Brenda Lee: o Anjo da Guarda das travestis brasileiras durante os anos sombrios da AIDS
[#MêsDoOrgulho] Conheça a história esquecida da mulher que abriu as portas da própria casa para receber os doentes e abandonados pelo poder público durante os anos 1980
Olá, tudo bem? Murillo, aqui :D
Dá para acreditar que essa é a penúltima edição de junho? Mais uma semana se passou desde nosso último encontro. Espero que tudo tenha ido bem.
O friozinho chegou aqui no cerrado. Começo os dias debaixo de três cobertas, lutando pra sair delas. Não que seja todo esse frio, se considerarmos o ponto de vista “sudestino” do país. Mas, para um goiano magrelo acostumado com máximas diárias de 32º, quando batem os 22º é motivo para não esquentar mais os pés.
Enquanto eu me esquento aqui, fique com mais uma edição da nossa news — que está lindíssima!
Um abração!
Murillo Costa
Brenda Lee: o Anjo da Guarda das travestis brasileiras durante os anos sombrios da AIDS
Brenda Lee é sinônimo de amor, abnegação, solidariedade e luta. Sua vida é um exemplo poderoso de como a empatia e a determinação podem transformar vidas e comunidades inteiras. Conheça a travesti que fez de sua própria casa a casa de pessoas abandonadas pelo poder público durante os anos mais tensos da pandemia de AIDS.

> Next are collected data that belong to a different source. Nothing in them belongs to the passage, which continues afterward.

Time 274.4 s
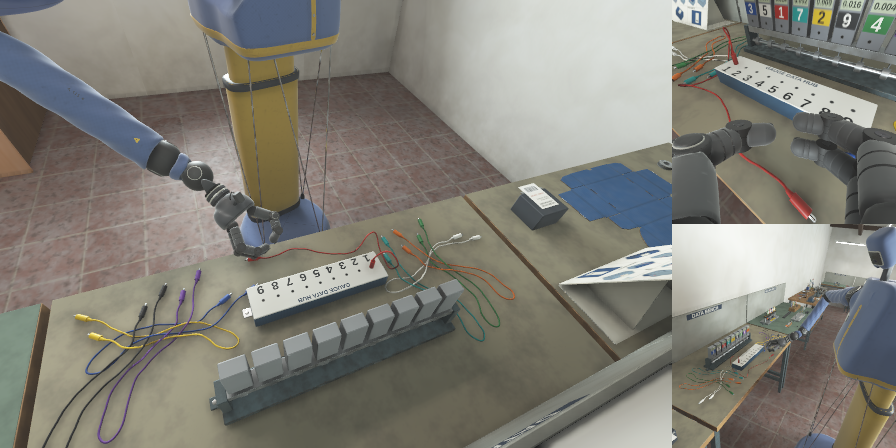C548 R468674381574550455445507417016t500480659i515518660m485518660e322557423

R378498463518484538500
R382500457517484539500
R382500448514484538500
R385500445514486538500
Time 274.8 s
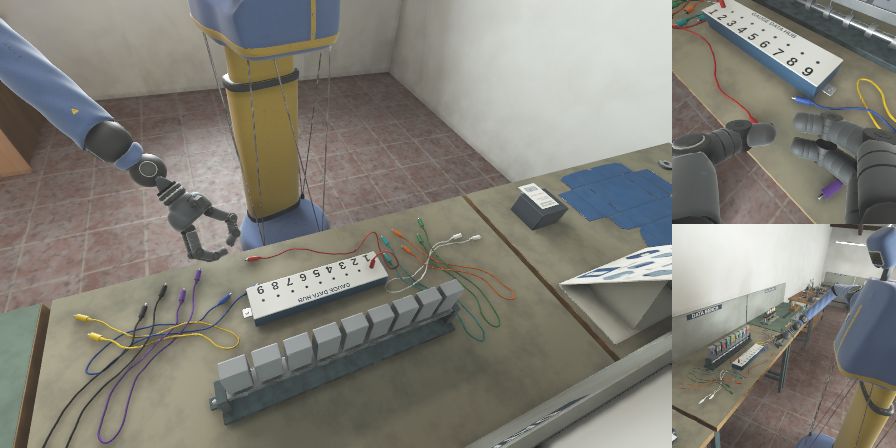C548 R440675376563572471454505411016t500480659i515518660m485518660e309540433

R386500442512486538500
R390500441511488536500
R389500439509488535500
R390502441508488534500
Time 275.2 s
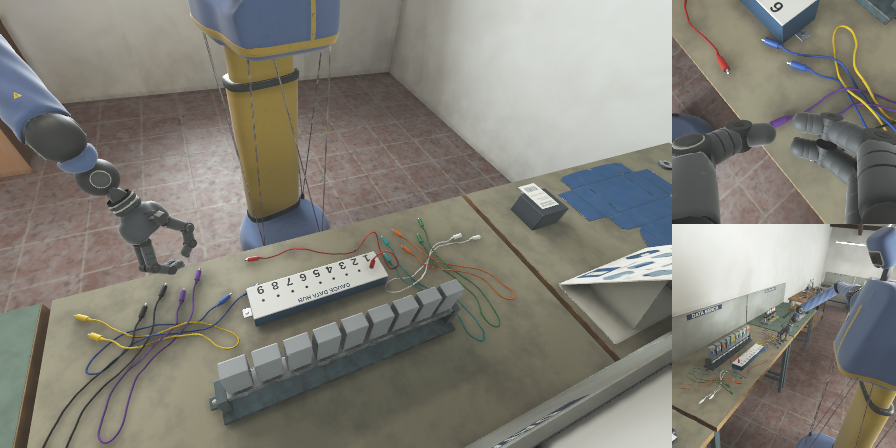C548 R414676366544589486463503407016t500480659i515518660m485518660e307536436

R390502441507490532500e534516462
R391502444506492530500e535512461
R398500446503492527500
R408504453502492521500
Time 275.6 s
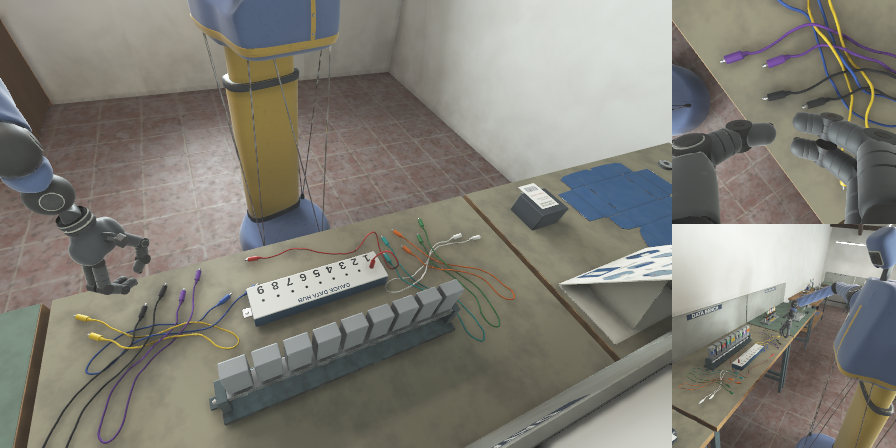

Um símbolo de resistência e solidariedade
Nascida em 10 de janeiro de 1948, em Bodocó, Pernambuco, Brenda Lee foi uma figura emblemática na luta pelos direitos das pessoas trans e travestis no Brasil. Sua trajetória de vida, marcada por desafios e superações, transformou-a em um ícone de resistência e um verdadeiro anjo da guarda para muitas pessoas marginalizadas.
Na década de 1970, Brenda, ainda jovem, enfrentou a dura realidade de viver como travesti em uma sociedade profundamente conservadora e preconceituosa. Apesar dos obstáculos, sua coragem e determinação foram essenciais para abrir caminhos e criar espaços seguros para outras travestis.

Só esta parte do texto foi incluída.